Silicon Valley Bubble (2:24:49 – 2:28:46)
Hype vs. reality. Overvaluation risks burst.
Guests caution against echo chambers and to focus on real utility.
Potential correction in 2026 if progress slows.

Text Diffusion Models and Other New Research Directions (2:28:46 – 2:34:28)
Diffusion for text generation. emerging alternatives to transformers.
Diffusion handles sequences differently, potentially more efficient.
Niche adoption for specific tasks.

Tool Use (2:34:28 – 2:38:44)

Integrations reduce hallucinations. GPT-OSS leads.
Lambert: Tools > memorization.
Raschka: Tolls are essential for reliability.
Standard in all models by late 2026.

Continual Learning (2:38:44 – 2:44:06)

Avoiding catastrophic forgetting in updates.
Technical Explanations: Selective data in mid-training.
Predictions is that Continual Learning is Key for long-term model evolution.

Long Context (2:44:06 – 2:50:21)
KV cache optimizations and needle-in-haystack improvements.
Arguments: Raschka: Economy crucial; Lambert: Enables complex tasks.
Predictions: Million-token contexts routine.

Robotics (2:50:21 – 2:59:31)

AI in embodied agents and data challenges.
Guests see slow progress due to hardware and LLMs accelerate simulation.
Predict Breakthroughs in 2027-2028.

Timeline to AGI (2:59:31 – 3:06:47)

“Powerful AI” by 2028-2030. It will not be instant singularity.
Lambert says Gradual via scaling.
Raschka sees blockers like data persist.
They predict a moderately fast takeoff.

Will AI Replace Programmers? (3:06:47 – 3:25:18)

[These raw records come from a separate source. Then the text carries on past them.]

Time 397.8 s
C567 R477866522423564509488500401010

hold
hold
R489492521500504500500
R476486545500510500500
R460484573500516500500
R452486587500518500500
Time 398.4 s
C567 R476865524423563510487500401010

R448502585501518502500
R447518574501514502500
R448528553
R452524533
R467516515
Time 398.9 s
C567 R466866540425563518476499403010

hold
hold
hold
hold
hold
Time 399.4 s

90% automation. humans on high-level design.
Raschka: Joy in struggle remains
Lambert: Shifts to verification.

Programmers evolve but will not be obsolete.

Is the Dream of AGI Dying? (3:25:18 – 3:32:07)

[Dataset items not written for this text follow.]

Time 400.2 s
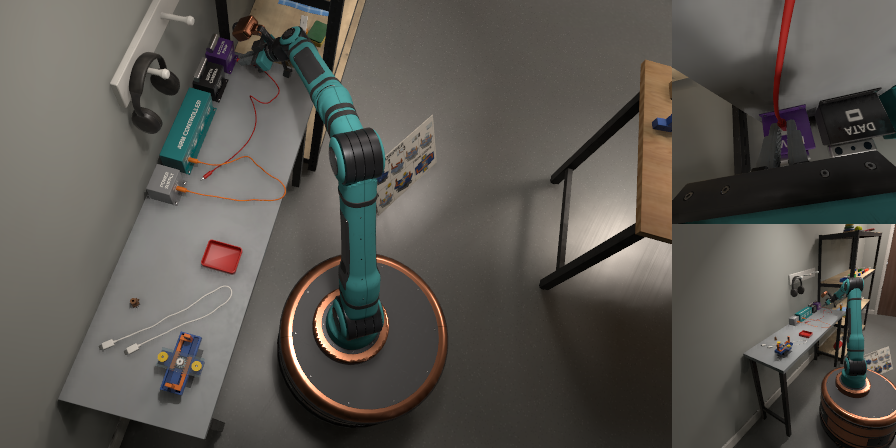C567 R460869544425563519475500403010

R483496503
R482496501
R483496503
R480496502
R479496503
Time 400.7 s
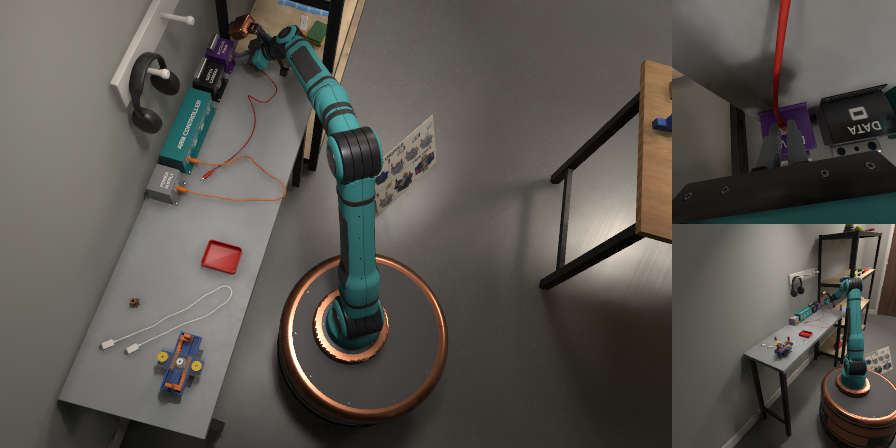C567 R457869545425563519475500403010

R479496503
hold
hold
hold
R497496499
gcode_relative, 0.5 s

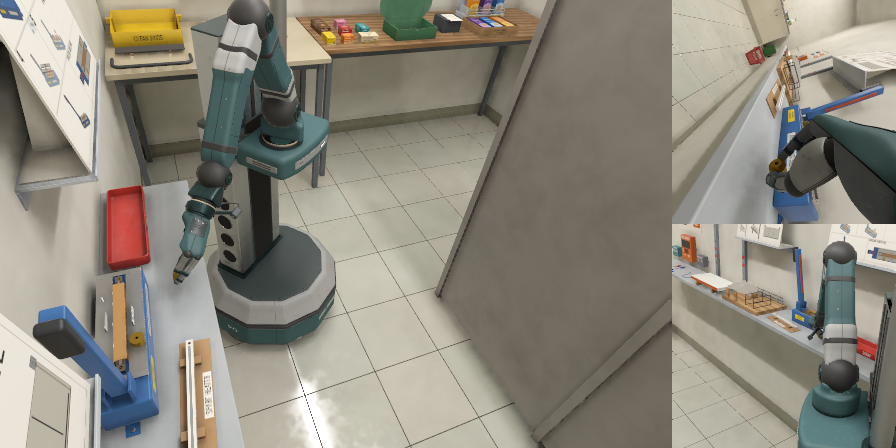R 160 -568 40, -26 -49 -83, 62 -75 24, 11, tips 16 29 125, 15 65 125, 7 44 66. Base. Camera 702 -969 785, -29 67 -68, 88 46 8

Hype fatigue but progress real.
Guests optimistic. focus on utility over hype.
AGI Dream persists but will be redefined (moving goalposts).

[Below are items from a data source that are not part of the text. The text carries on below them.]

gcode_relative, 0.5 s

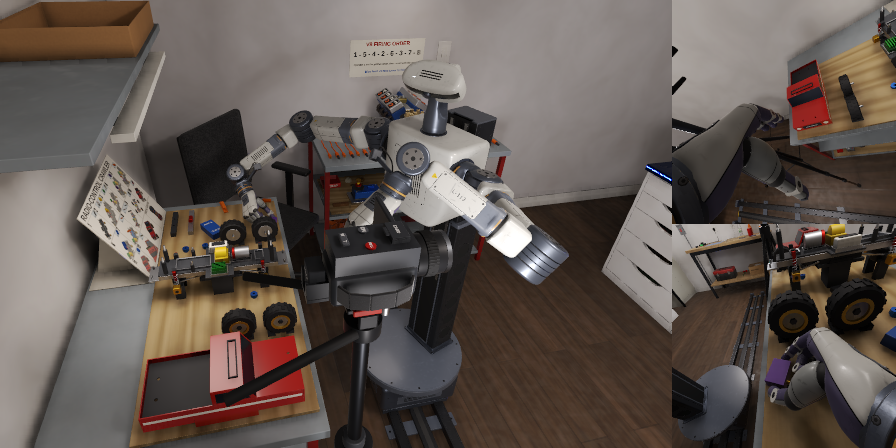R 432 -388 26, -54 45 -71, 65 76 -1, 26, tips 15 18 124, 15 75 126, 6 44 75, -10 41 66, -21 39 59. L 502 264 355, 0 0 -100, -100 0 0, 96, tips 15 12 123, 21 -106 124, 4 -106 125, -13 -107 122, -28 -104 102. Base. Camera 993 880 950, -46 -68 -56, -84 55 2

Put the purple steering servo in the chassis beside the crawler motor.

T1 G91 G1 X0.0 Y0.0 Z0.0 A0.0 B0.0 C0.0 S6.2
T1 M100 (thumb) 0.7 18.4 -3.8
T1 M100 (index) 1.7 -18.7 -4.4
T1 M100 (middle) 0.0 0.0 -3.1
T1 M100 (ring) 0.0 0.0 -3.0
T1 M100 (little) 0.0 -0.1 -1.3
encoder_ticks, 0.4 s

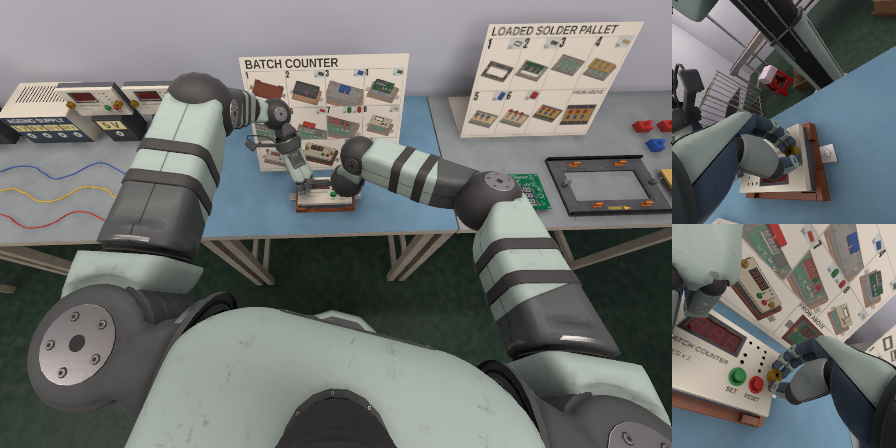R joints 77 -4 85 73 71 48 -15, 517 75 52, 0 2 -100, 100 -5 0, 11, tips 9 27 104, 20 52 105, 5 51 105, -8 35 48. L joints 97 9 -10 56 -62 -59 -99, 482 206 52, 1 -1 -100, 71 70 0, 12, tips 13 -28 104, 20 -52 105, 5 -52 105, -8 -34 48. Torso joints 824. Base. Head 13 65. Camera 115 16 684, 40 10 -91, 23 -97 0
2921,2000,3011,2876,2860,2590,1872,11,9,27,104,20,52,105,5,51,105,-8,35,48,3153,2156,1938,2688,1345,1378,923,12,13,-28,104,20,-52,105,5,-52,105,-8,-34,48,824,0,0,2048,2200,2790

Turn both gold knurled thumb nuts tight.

How AI Will Make Money? (3:32:07 – 3:36:29)
Subscriptions, enterprise tools, ads.
Predictions there will be diversification beyond APIs.

Big Acquisitions in 2026 (3:36:29 – 3:41:01)

Consolidation. Big tech buying startups.
More mergers for compute/talent.

Future of OpenAI, Anthropic, Google DeepMind, xAI, Meta (3:41:01 – 3:53:35)
OpenAI innovative but chaotic.
Anthropic safety-focused.
Google scales.
xAI agile.
Meta open. (aka Meta just a big leading user for ads and social media)
Leaders consolidate power.

Manhattan Project for AI (3:53:35 – 4:00:10)
National efforts. Risks of centralization.
Balance collaboration with competition.

Future of NVIDIA, GPUs, and AI Compute Clusters (4:00:10 – 4:08:15)
Blackwell GPUs in Q1 2026; clusters grow to billions.
Technical Explanations: FP8/FP4 for throughput.
Predictions: NVIDIA dominates; alternatives emerge.

Future of Human Civilization (4:08:15 – End)
AI transforms biology/programming but risks like power concentration.
Optimism for positives and caution on ethics.
AI accelerates progress, humans adapt.